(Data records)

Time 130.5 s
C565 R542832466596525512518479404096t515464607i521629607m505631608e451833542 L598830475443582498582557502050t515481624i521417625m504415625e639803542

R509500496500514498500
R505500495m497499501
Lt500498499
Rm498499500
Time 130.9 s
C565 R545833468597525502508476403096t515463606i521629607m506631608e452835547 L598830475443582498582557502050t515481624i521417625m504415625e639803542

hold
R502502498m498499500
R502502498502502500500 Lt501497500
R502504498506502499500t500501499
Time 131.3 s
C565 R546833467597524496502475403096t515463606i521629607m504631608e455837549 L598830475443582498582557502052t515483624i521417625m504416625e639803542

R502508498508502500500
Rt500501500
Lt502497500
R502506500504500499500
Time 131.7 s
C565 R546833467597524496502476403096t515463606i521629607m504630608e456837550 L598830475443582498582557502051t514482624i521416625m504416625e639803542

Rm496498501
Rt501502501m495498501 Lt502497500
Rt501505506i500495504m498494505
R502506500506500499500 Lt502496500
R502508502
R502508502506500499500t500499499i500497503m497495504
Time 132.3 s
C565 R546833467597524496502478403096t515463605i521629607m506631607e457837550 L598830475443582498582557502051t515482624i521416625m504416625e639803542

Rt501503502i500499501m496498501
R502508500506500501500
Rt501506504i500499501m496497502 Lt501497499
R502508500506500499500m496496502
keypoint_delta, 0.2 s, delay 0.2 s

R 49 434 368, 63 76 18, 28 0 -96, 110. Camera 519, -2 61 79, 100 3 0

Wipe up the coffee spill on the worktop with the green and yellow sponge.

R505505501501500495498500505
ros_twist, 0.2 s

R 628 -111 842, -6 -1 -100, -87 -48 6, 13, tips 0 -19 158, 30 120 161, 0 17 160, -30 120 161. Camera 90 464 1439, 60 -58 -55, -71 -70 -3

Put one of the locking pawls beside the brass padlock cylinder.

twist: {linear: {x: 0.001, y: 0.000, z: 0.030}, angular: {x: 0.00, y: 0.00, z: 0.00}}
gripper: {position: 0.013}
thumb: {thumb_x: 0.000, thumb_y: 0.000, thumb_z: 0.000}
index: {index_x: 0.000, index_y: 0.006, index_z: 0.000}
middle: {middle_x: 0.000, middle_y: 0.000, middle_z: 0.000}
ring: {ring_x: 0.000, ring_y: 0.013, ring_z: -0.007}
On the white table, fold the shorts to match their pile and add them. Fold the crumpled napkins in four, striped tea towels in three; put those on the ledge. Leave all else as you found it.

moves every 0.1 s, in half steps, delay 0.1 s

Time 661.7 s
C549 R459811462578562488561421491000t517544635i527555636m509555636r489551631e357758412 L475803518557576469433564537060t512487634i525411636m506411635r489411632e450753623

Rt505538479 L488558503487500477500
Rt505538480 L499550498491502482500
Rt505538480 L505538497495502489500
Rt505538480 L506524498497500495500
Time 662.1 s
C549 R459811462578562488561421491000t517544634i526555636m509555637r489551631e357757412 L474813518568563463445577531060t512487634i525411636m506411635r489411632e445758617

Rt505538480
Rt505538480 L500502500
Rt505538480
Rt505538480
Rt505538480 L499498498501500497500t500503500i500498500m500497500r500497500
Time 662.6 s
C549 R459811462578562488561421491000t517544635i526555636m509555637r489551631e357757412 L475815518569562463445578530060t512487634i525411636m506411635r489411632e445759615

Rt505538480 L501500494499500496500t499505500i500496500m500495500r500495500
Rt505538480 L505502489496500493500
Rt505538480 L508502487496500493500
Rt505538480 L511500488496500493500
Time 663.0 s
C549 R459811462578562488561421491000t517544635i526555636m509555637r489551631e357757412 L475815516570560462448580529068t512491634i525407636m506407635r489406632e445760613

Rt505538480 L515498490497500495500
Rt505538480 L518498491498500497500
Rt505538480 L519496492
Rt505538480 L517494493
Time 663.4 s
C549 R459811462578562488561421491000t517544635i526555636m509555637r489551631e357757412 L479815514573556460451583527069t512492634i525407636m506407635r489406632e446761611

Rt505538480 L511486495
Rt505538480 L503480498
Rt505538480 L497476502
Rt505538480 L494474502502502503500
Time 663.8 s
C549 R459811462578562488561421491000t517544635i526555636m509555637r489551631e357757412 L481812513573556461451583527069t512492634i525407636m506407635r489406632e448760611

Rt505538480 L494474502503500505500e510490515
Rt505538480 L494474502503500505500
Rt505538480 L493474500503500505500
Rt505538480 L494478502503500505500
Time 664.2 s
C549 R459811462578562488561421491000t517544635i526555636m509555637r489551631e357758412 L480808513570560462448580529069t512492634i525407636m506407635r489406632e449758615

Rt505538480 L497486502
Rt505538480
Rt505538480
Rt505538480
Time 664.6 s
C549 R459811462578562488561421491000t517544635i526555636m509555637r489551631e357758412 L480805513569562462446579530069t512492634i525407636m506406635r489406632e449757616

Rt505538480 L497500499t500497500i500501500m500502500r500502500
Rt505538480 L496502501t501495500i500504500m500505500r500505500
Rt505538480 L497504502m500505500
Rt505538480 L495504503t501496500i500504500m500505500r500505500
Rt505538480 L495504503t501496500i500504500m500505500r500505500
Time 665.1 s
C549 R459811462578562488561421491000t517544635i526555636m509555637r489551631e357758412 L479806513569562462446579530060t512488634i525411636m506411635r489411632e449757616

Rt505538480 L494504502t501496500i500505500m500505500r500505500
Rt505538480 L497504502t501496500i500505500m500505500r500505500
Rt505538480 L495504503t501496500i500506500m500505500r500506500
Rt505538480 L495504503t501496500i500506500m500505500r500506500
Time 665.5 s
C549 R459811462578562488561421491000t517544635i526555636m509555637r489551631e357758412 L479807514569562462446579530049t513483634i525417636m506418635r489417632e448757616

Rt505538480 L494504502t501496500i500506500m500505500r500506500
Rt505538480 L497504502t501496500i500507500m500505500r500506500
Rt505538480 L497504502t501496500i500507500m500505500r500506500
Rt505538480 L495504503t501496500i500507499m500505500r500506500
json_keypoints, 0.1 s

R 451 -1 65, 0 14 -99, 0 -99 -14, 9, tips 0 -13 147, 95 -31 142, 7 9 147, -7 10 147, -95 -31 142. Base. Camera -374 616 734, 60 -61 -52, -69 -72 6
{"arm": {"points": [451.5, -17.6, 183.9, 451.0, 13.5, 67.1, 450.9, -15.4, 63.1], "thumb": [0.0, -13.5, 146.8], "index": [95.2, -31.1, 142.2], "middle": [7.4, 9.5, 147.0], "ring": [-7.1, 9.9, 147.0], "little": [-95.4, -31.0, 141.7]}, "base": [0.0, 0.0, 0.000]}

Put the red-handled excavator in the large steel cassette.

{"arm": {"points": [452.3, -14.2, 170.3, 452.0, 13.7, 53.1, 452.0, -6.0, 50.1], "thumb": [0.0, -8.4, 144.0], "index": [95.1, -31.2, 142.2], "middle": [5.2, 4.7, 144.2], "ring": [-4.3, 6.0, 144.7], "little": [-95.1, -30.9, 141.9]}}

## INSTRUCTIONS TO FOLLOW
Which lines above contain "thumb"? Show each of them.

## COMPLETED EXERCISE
thumb: {thumb_x: 0.000, thumb_y: 0.000, thumb_z: 0.000}
{"arm": {"points": [451.5, -17.6, 183.9, 451.0, 13.5, 67.1, 450.9, -15.4, 63.1], "thumb": [0.0, -13.5, 146.8], "index": [95.2, -31.1, 142.2], "middle": [7.4, 9.5, 147.0], "ring": [-7.1, 9.9, 147.0], "little": [-95.4, -31.0, 141.7]}, "base": [0.0, 0.0, 0.000]}
{"arm": {"points": [452.3, -14.2, 170.3, 452.0, 13.7, 53.1, 452.0, -6.0, 50.1], "thumb": [0.0, -8.4, 144.0], "index": [95.1, -31.2, 142.2], "middle": [5.2, 4.7, 144.2], "ring": [-4.3, 6.0, 144.7], "little": [-95.1, -30.9, 141.9]}}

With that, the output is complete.